Das Musikfilmfest “Unerhört“ zeigt vom 11. bis 13. Mai zum sechsten Mal Dokumentationen aus der Welt des Punk, des Jazz und der Neuen Musik.

B-Movie. Freejazz-Legende Ornette Coleman kommt, Rock-Exzen-trikerin PJ Harvey auch, und das Hippie-Hip-Hop-Kollektiv A Tribe Called Quest tritt sogar in ganz großer Besetzung an - im kuscheligen Stadtteilkino B-Movie auf St. Pauli. Ist das nicht sensationell?

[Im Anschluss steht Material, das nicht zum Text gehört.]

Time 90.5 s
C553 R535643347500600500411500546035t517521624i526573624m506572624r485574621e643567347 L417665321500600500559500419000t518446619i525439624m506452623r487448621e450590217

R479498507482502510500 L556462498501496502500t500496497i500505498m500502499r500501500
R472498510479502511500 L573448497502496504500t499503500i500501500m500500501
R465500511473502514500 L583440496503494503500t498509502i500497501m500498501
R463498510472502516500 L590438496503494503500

Zugegeben, die Erwähnten kommen nicht persönlich, aber dafür gibt es Filme mit ihnen und über sie. Bisher ungesehene, die es vermutlich nie wieder auf eine Hamburger Leinwand schaffen, nun aber zu sehen sind - beim sechsten "Unerhört!"-Musikfilmfest. Vor einem halben Jahr schien es noch, als sei das "Unerhört" Geschichte, weil das Organisationsduo Ralf Schulze und Stefan Pethke mit seiner Kraft am Ende war. Unzählige unbezahlte Tages- und Nachtstunden hatten die beiden über Jahre investiert, Schulze griff sogar auf private Ersparnisse zurück, um seinen Traum von einem Musikfilmfestival am Leben zu halten, nur irgendwann ist eben mal Schluss mit der permanenten Selbstausbeutung.

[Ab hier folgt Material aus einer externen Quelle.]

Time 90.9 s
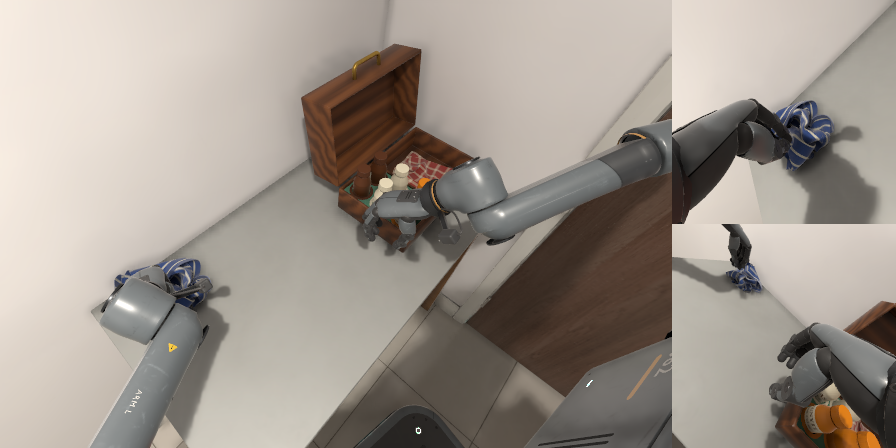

Aber wie heißt es so schön im Sprüchekalender: "Immer wenn du denkst, es geht nicht mehr, kommt von irgendwo ein Lichtlein her." Und dieses Hoffnung spendende Lichtlein ging von der Hamburger Kulturbehörde aus, die immerhin 4000 Euro auf den Tisch legte, um "Unerhört" am Leben zu erhalten. Eine weise Entscheidung, die ein jeden Tag ausverkauftes B-Movie verdient, denn das Programm dieser drei Festivaltage hat internationales Format und deckt ein extrem breites Spektrum ab.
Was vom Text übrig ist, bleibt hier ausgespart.